Sono e respiração

maio 28, 2012 | por Sandra Merlo | Fisiologia, Gagueira, Sono

Problemas de respiração (como respirar pela boca ou roncar) afetam a qualidade do sono.

Gostaria de discutir a respeito do impacto dos problemas respiratórios do sono sobre as funções cerebrais e sobre o cérebro em si. Pretendo abordar duas questões:

  1. Pessoas que não dormem bem devido a problemas respiratórios apresentam pior desempenho em tarefas de fluência, memória, raciocínio e inteligência?
  2. Já foi de fato demonstrado que problemas respiratórios do sono podem causar dano cerebral?

Boa parte dos problemas do sono é causada por problemas respiratórios, tais como:

  • Respiração oral
  • Ronco
  • Rinites e sinusites
  • Desvio de septo nasal
  • Tamanho aumentado de adenoide e amígdalas
  • Síndrome de hipoventilação relacionada à obesidade
  • Apneia obstrutiva do sono
  • Asma

Pessoas que não conseguem respirar de forma satisfatória enquanto dormem, acordam diversas vezes durante a noite para tentar respirar melhor (tendo ou não consciência disso). Assim, o sono é prejudicado não apenas pelo problema de respiração, mas também pelos diversos despertares.
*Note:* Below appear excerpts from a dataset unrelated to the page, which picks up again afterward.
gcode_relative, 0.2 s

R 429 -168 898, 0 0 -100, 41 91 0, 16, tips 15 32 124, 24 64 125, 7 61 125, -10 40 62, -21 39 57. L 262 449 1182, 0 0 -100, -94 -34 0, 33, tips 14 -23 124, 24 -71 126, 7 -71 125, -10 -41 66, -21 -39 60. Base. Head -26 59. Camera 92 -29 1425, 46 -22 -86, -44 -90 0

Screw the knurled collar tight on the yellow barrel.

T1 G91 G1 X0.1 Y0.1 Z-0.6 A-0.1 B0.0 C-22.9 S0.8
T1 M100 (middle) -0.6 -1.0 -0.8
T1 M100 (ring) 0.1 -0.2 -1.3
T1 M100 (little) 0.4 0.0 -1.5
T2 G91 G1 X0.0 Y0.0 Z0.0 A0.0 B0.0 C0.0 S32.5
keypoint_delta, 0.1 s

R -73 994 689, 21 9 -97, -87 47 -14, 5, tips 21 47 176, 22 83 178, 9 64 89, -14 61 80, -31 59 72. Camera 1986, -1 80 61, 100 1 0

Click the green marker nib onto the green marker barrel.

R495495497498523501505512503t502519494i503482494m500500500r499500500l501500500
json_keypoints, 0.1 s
Os problemas respiratórios do sono reduzem a oferta de oxigênio para o cérebro. O cérebro é o órgão do corpo mais sensível à falta de oxigênio: quedas de 4 a 10% no nível de saturação do oxigênio arterial são suficientes para provocar falta de oxigênio no cérebro. Reduções repetidas do nível de oxigênio cerebral fazem com que o número de radicais livres aumente (devido a uma reação bioquímica específica que ocorre nas mitocôndrias dos neurônios). Radicais livres em excesso agridem e lesionam os neurônios.

A falta de oxigênio causa morte do neurônio se durar mais de 30 minutos. Quando dura menos do que isso (como no caso dos problemas respiratórios do sono), o neurônio pode ser reoxigenado. Por um lado, a reoxigenação evita a morte do neurônio, mas, por outro, causa lesão ao neurônio devido às diversas reações bioquímicas que liberam radicais livres.
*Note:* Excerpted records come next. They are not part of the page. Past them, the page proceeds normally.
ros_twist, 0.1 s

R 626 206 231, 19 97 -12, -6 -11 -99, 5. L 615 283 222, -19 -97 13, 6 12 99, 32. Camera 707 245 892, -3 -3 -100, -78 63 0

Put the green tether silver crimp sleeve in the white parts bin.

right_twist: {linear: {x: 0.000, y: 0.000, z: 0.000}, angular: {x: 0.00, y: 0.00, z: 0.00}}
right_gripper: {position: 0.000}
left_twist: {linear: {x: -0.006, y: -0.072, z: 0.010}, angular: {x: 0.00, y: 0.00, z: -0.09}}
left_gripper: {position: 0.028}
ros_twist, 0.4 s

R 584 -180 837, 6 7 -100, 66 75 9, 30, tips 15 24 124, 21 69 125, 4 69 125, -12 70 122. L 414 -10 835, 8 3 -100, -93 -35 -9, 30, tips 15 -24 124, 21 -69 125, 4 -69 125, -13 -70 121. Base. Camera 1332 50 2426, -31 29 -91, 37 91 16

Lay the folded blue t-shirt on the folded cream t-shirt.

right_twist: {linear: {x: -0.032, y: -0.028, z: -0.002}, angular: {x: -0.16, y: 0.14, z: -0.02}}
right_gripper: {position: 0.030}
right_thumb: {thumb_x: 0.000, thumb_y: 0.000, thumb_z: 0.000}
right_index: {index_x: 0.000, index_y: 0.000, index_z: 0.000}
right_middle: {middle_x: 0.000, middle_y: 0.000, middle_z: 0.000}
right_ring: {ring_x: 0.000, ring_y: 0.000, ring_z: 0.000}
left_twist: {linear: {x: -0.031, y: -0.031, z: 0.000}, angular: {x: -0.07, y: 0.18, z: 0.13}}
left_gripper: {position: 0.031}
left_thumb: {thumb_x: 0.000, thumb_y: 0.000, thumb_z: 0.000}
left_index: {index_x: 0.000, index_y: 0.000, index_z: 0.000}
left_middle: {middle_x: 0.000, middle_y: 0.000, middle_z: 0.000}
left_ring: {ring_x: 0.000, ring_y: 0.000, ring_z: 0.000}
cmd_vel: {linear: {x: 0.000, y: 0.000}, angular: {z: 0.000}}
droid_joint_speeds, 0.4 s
Ou seja, tanto a falta de oxigênio, quanto a reoxigenação deflagram reações bioquímicas que liberam radicais livres, aumentando o estresse oxidativo dos neurônios.
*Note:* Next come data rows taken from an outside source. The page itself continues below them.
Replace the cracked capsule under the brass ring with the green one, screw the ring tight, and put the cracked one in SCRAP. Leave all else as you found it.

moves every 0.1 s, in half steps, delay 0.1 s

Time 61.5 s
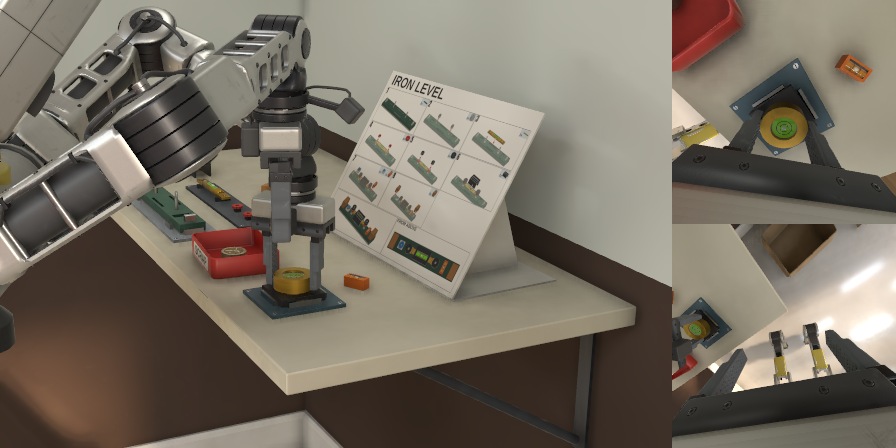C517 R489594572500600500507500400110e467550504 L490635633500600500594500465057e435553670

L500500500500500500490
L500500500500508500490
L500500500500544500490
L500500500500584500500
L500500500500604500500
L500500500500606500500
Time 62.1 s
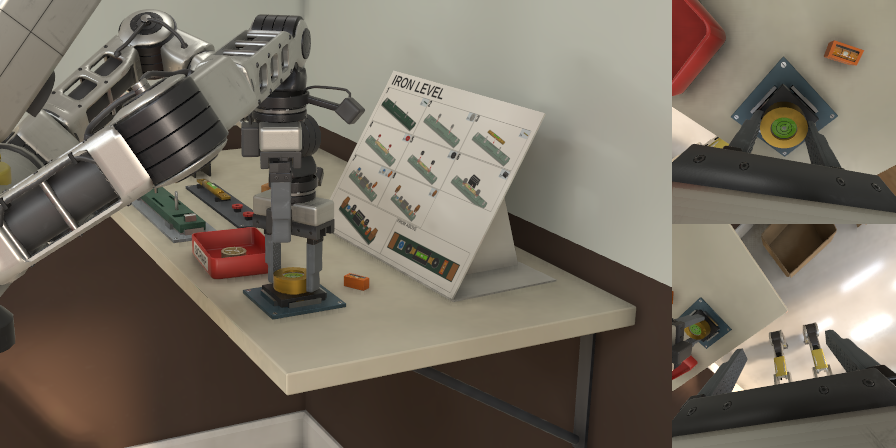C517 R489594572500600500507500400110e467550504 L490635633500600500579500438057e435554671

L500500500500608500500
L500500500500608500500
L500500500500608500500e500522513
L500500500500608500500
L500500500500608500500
A primeira consequência do estresse oxidativo, portanto, é a lesão de neurônios. A segunda consequência é que o funcionamento dos neurônios lesionados é comprometido. Uma das funções alteradas é a “potenciação de longo prazo”, relacionada com a aprendizagem. Não é à toa que crianças que apresentam problemas respiratórios durante o sono pontuam menos em testes de inteligência, memória e raciocínio, apresentam redução do vocabulário e da fluência verbal e queda no rendimento escolar quando comparadas com crianças que não apresentam problemas respiratórios (veja aqui e aqui). Essas diferenças de desempenho podem, inclusive, ser detectadas em crianças com apenas 5 anos de idade. Mas que tipo de problema respiratório pode causar tamanha diferença de desempenho? Apenas problemas mais sérios, como apneia obstrutiva do sono, certo? A apneia obstrutiva do sono certamente, mas distúrbios de respiração mais simples (como ronco e respiração ruidosa) também. E mais: crianças entre 6 e 16 anos com apneia obstrutiva do sono, além de apresentarem menor QI e pior desempenho em tarefas de memória e fluência, têm maior probabilidade de apresentarem danos no hipocampo (uma região cerebral relacionada à memória de longo prazo) e no córtex frontal (relacionado à linguagem e raciocínio). Esses prejuízos de desempenho não ocorrem apenas com crianças, mas também com adultos.

A conclusão é clara: distúrbios de respiração associados ao sono devem ser identificados e tratados o mais cedo possível. Só assim é possível prevenir ou, pelo menos, interromper os danos cerebrais. Quanto menores forem as agressões ao cérebro, menores serão os danos às funções intelectuais.

Pensando na gagueira, os danos cerebrais causados por problemas respiratórios do sono podem ser fatores de risco tanto para a piora, quanto para a manutenção da gagueira.